Yoga Poses for better sleep: Many people struggle to fall asleep at night. You turn in bed, check the clock and wake up again. If this feels familiar, there is a gentle solution that does not involve medicines. Yoga can slow your thoughts, relax your body and help you sleep better.
Yoga is more than just physical movement. It activates the body’s relaxation response. This makes it ideal before bedtime. When combined with slow breathing and calm focus, yoga prepares your mind and body for rest. Even a few simple poses can improve sleep quality over time.
Yoga Poses For Better Sleep
Here are five easy yoga poses for better sleep that you can do at home.
Balasana (Child’s Pose)
Balasana is one of the most calming yoga poses. It gently stretches the back, hips and thighs.
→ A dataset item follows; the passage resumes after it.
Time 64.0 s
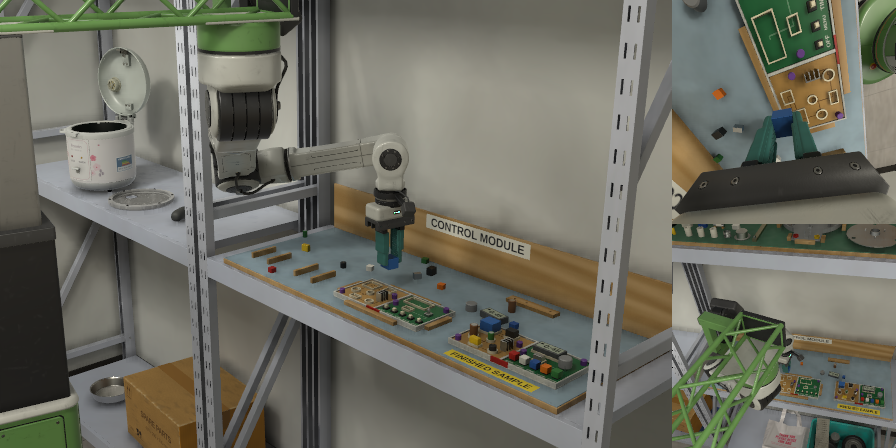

At the same time, it soothes the nervous system and reduces stress.
How to do it:
Kneel on the floor and sit back on your heels.
Stretch your arms forward and rest your forehead on the mat.
Breathe slowly for one to three minutes.
This pose helps release mental and physical tension built up during the day.
Legs Up the Wall Pose (Viparita Karani)
This simple pose is popular in bedtime yoga routines. It helps relax tired legs and calm the body.
How to do it:
Lie on your back and place your legs up against a wall.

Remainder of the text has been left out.